I bought the tickets, he brought the weed. thanks to you, we had to roll a joint out of my bible paper.
We folded our dollar bills into airplanes. This really makes the strippers work for it. Like air miles.
This girl just stopped in the middle of a sentence because of my blue eyes. She said she got lost in them. I am laying pipe tonight.
I couldn't accept the bj. My penis has done nothing wrong and didn't deserve the punishment of her face.
Restaurants Roasting People Who Gave Them Negative Yelp Reviews (25 Pics)
She finally woke up and said, "Me- nothing, potato peeler- 1." And rolled back over.
if masturbating while stoned isn't called "weed whacking" then i just don't know how to live my life anymore
How exactly does one go about seducing an older, possibly blind gentleman?
If we tried baptizing you I feel the water would start boiling around you.

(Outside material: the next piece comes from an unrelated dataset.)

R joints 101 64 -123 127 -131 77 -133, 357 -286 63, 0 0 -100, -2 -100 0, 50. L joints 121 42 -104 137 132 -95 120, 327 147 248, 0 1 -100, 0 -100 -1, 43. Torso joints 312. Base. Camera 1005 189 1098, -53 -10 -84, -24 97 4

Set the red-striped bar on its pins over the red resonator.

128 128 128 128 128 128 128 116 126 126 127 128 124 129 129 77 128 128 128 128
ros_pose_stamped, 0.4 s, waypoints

Your the only person to come back from spring break with a non std related infection
Woman Posts Harassing DMs From Creep Online, Now He’s Upset Because People Told His Mom
I started the day with dreams of getting laid and ended it with the reality of eating Taco Bell in my bed with my dog.

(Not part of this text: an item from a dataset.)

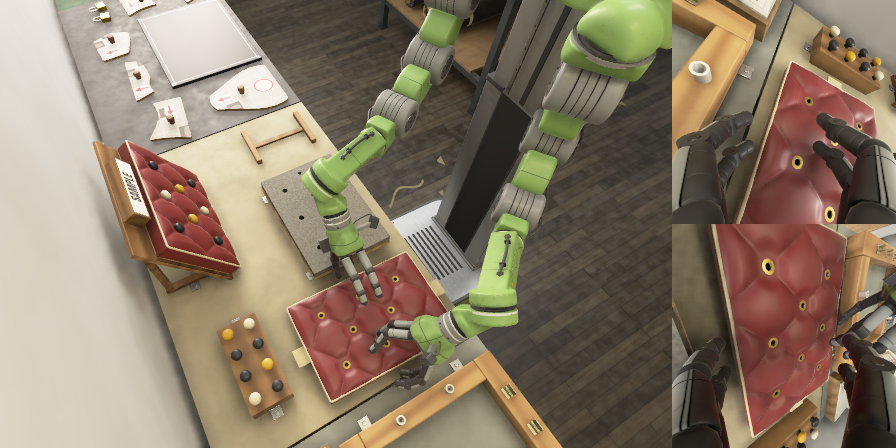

Decided to stop by the store on my walk of shame. I must really look like shit, a six year old girl just walked up to me and said "my mommy wanted me to tell you Jesus loves you." Thanks kid.
Fucked him in a graveyard. Need plan b.
MUFFINS DON'T MAKE YOU ORGASM MULTIPLE TIMES OR HAVE ROCK HARD MUSCLES.
Awake! can you bring me my pants...im under the couch
Fuck your bullshit loser kid and his gluten allergy.